01 白い板を汚す
――木村大祐と青木奈々の場合①――
きっと、本当は気づいていたの。
放課後、美術室。
窓の向こうの風景を視界にとらえながら、キャンバスを汚す。
グラウンドでは運動部が走り回っているけれど、私はそれを描かない。
描くのは、風景だけでいい。
「青木せーんぱい!」
「うわぁっ!!」
鉛筆を立てて窓の外を見ていたら、ひょっこり顔が出てきた。
「びっくりした? ドッキリ成功!」
「ちょっと木村くん、驚かせるのやめてよ」
「だって先輩、毎回きっちり驚いてくれるからさぁ」
「驚いてあげてるわけじゃないの、本当に驚くの!」
窓の外でにっと笑って見せるのは、サッカー部の2年生。
無邪気な笑顔から視線を逸らして、ため息をついた。
「どうして毎回毎回こんなところまで来て私に構うの」
「だって俺、青木先輩のこと好きだもん」
「またそういう変な冗談言う」
「冗談なんかじゃねーよぉ! 好きだぜ、青木先輩!」
「はいはい、ありがとうありがとう」
軽くあしらえば、木村くんはむっと頬を膨らませる。
「せんぱーい、俺、本気だよ?」
「そんなチャラチャラした本気は認めません!」
「えー」
「そもそも私、年下に興味ないの」
ふんっとそっぽを向いてから、再びキャンバスに視線を戻す。
ちらり、もう一度窓の方を見たら、まだいた。
「まだいたの? 早く練習に戻らないと」
「なぁ、青木先輩」
不意に少しだけ真剣な眼をして、木村くんが私を見た。
不覚にも、心臓がどくんと鳴いた。
「な、なに」
「じゃあ俺って今、歳下ってだけでこんなにないがしろにされてるわけ?」
不服そうな顔で、木村くんはため息をつく。
「歳なんて大した問題じゃねーじゃん。
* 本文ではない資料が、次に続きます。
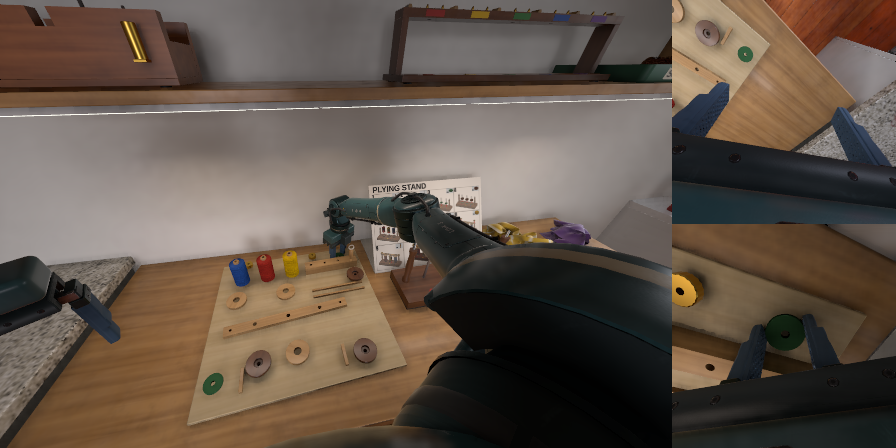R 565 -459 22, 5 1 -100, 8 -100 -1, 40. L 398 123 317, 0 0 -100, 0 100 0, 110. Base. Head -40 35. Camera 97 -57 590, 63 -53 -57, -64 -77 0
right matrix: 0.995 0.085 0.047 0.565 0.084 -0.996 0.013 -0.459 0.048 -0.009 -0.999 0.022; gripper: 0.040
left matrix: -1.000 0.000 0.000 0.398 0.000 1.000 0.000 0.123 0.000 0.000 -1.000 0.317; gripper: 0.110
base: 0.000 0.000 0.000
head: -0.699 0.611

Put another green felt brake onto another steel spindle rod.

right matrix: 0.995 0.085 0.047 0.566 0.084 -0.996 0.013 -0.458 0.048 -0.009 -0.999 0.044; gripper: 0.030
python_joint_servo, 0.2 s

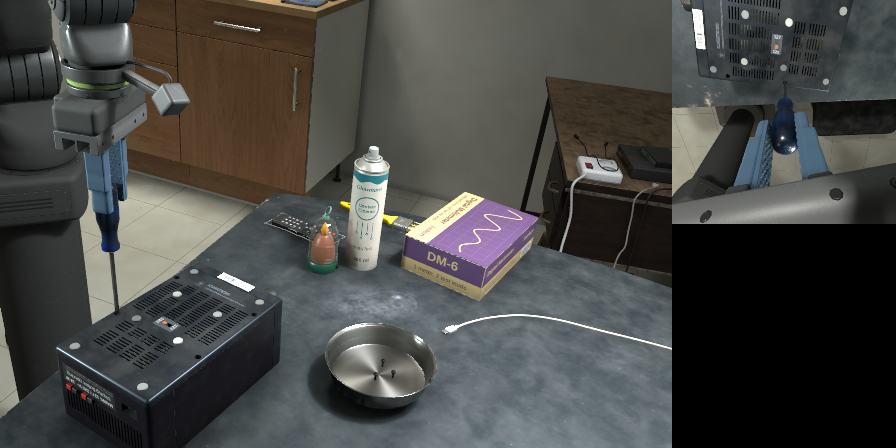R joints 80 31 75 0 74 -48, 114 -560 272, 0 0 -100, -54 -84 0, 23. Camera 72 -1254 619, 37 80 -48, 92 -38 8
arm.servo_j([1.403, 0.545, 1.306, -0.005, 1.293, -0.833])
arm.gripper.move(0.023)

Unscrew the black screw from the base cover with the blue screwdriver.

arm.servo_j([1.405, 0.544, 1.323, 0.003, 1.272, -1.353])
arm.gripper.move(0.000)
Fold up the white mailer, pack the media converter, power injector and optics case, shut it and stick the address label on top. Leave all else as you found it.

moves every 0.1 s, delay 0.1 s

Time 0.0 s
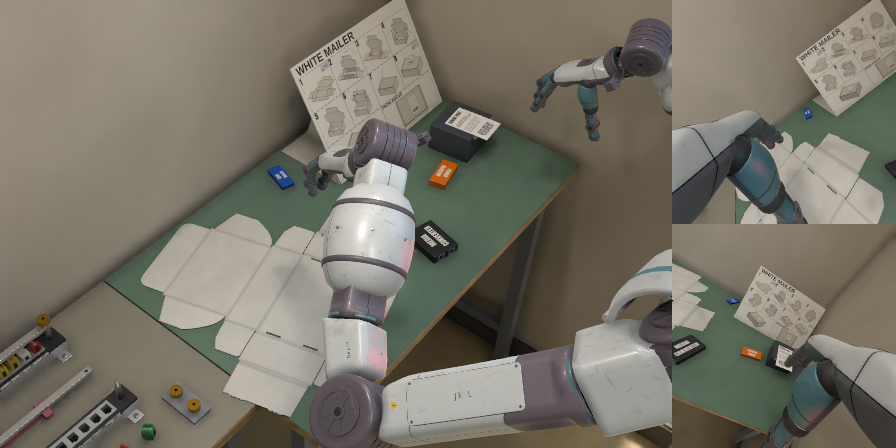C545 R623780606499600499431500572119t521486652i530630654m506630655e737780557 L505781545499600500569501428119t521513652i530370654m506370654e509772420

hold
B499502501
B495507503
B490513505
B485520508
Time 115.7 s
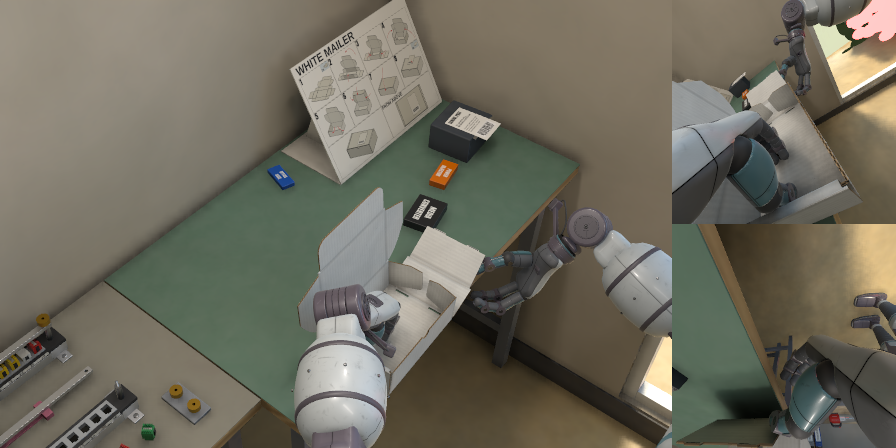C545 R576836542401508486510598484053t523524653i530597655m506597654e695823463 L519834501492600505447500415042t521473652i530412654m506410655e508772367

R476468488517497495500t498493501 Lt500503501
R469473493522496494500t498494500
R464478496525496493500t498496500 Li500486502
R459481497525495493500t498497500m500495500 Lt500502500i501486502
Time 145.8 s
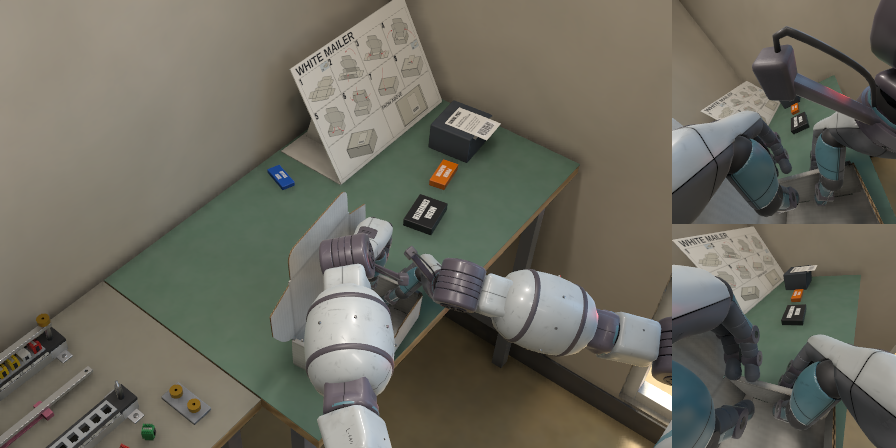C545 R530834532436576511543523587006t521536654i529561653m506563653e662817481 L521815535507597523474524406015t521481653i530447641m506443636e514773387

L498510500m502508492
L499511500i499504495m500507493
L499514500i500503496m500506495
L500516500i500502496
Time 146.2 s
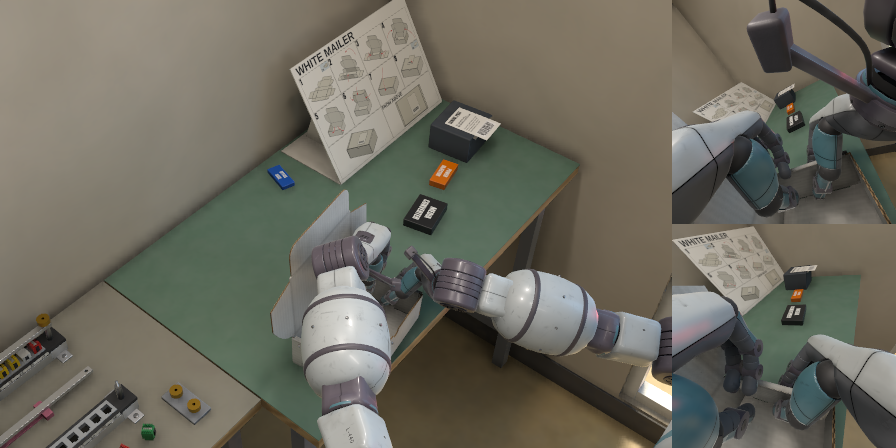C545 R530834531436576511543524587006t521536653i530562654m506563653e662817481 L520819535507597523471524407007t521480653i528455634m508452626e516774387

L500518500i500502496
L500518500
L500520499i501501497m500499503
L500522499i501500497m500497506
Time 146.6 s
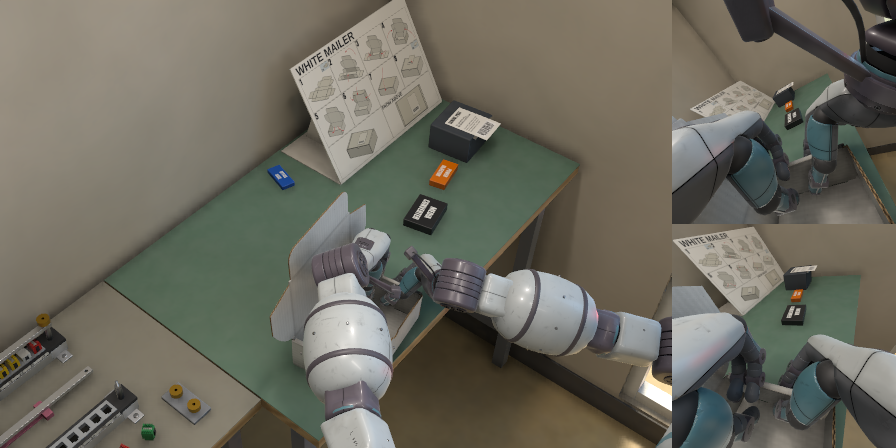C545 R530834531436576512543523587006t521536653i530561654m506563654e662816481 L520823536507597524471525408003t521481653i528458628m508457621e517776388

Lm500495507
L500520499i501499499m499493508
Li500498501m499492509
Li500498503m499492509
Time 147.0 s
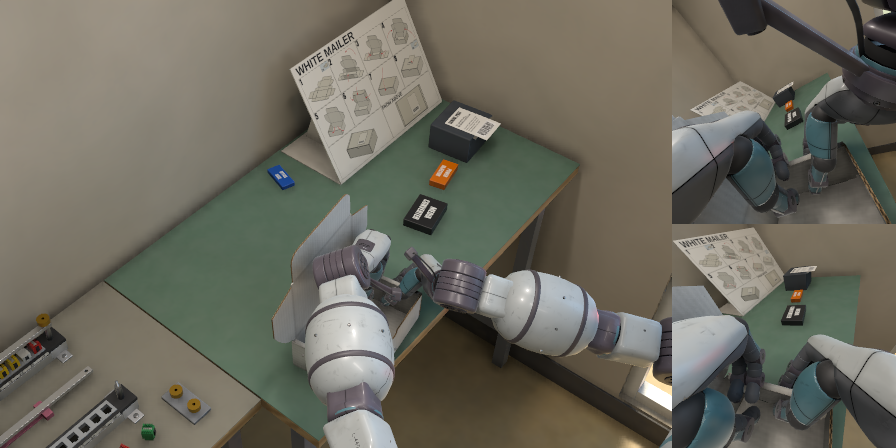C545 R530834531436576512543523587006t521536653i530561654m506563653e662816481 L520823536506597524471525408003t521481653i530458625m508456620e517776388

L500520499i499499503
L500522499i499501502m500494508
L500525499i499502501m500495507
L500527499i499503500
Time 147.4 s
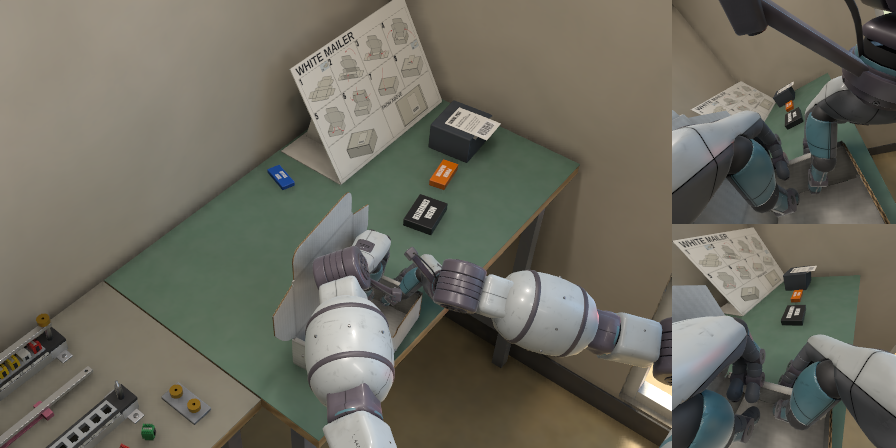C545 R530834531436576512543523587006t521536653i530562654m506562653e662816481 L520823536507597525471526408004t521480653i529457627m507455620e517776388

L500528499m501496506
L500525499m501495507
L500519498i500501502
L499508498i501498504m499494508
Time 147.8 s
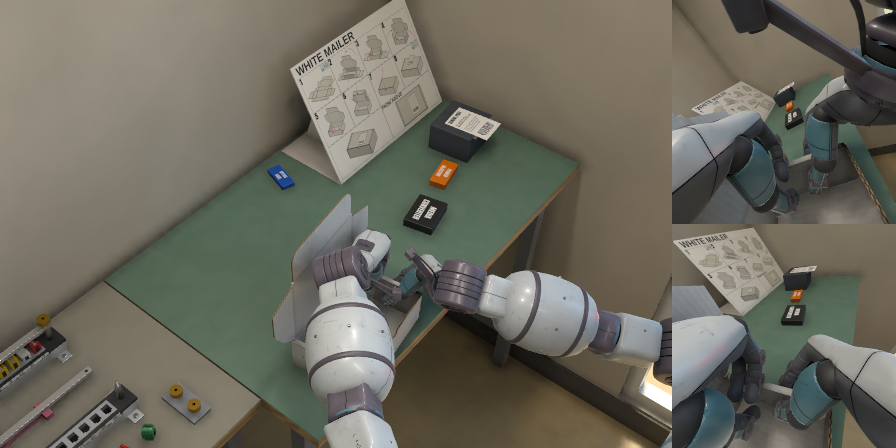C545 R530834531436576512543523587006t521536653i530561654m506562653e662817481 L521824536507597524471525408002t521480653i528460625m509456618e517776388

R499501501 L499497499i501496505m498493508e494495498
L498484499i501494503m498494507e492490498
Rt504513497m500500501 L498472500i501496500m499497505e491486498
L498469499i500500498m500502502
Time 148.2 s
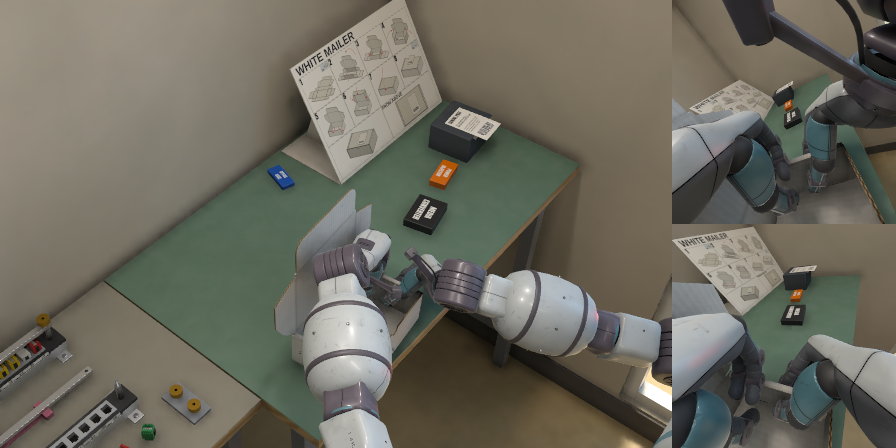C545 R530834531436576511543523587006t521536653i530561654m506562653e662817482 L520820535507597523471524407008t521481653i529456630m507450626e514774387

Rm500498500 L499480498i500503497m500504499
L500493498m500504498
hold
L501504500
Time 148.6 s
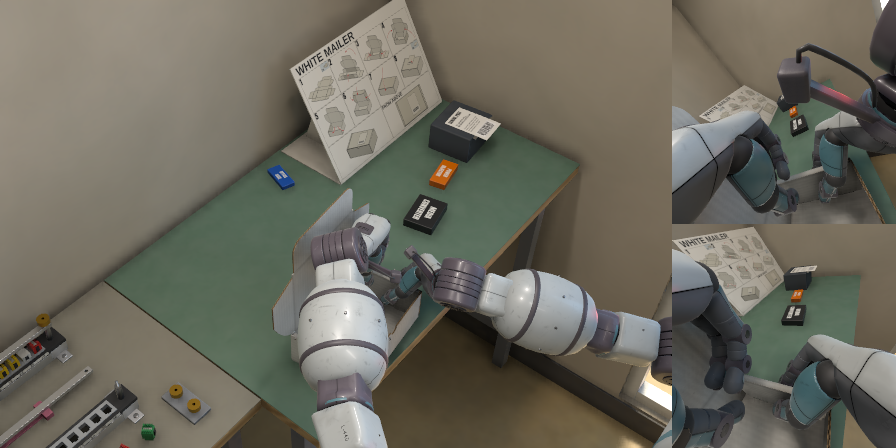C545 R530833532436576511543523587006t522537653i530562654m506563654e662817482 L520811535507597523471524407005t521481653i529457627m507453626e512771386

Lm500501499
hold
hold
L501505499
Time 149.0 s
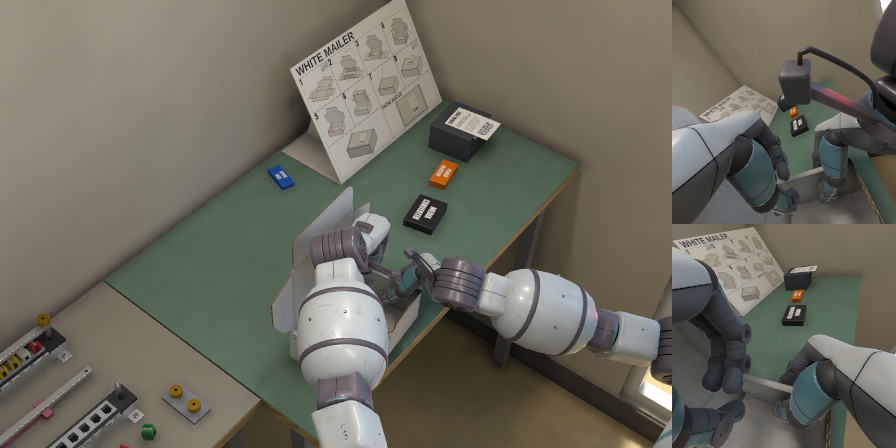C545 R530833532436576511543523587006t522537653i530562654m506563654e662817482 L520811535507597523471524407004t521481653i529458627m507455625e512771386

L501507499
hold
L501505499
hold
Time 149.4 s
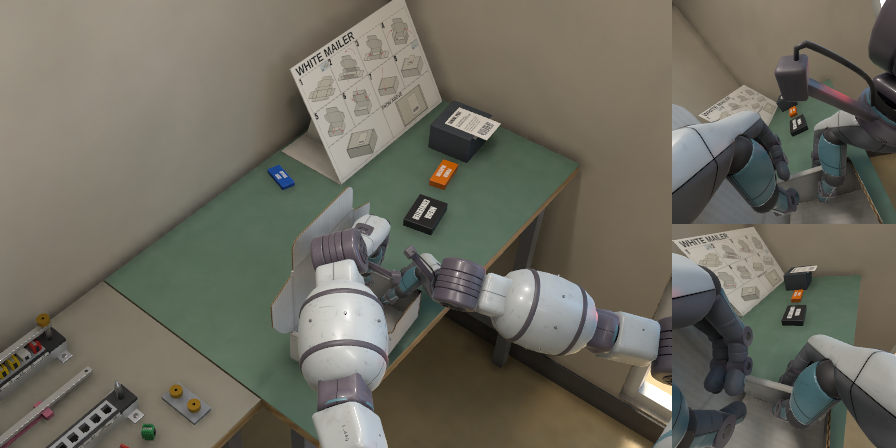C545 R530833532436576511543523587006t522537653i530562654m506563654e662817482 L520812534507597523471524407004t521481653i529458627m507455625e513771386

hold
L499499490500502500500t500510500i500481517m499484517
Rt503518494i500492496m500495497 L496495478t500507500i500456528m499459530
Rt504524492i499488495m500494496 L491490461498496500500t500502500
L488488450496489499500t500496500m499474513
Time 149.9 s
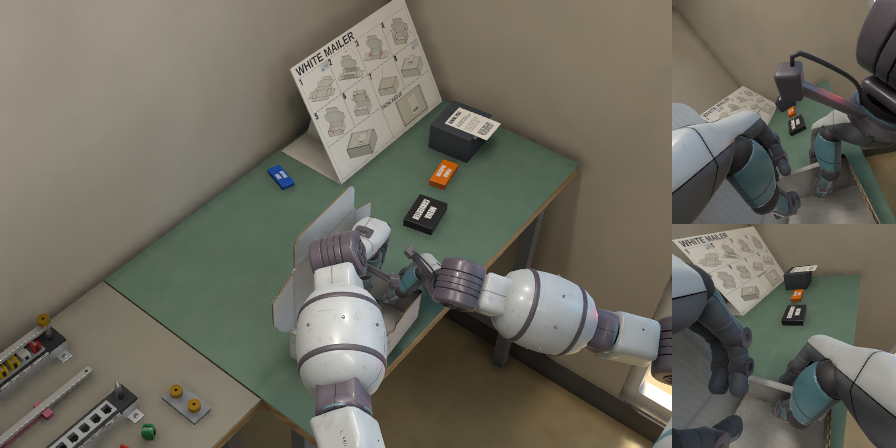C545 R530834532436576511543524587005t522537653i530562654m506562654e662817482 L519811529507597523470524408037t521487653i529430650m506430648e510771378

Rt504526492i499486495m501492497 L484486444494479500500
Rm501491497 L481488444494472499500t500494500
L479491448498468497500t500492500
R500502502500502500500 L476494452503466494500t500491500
1歳差なんて学校出りゃ同い年みたいなもんだろ」
「と、歳だけとは言ってないでしょ、チャラチャラした人も嫌い」
「俺のどこがチャラチャラしてるって?」
「そういうとこ! 軽々しく女の子に好きだなんて言えるのはチャラい証拠よ」
びしっと木村くんを指さしてそう言えば、木村くんはまたムッとした。
「何、青木先輩は俺がナンパ野郎だとでも思ってるの」
「どう見たってナンパ野郎じゃない」
「ひっでー! 俺だって吟味ぐらいするって」
「木村ァァア!! いつまでサボってんだァァア!!」
「ゲッ、コーチ」
話しているうちにサボっていたのがばれたらしく、木村くんは肩を落として窓から離れた。
「じゃあ俺、練習戻るわ……」
「もう来なくていいよ」
「また隙みつけて来るから!」
「来なくていいよ」
練習に戻っていく木村くんの後姿を見送ってから、溜息を一つ。
窓を見て、キャンバスを見て、私はざかざかと鉛筆を走らせた。
本当は気づいてる。
私はきっと、あの子が嫌いではないんだ。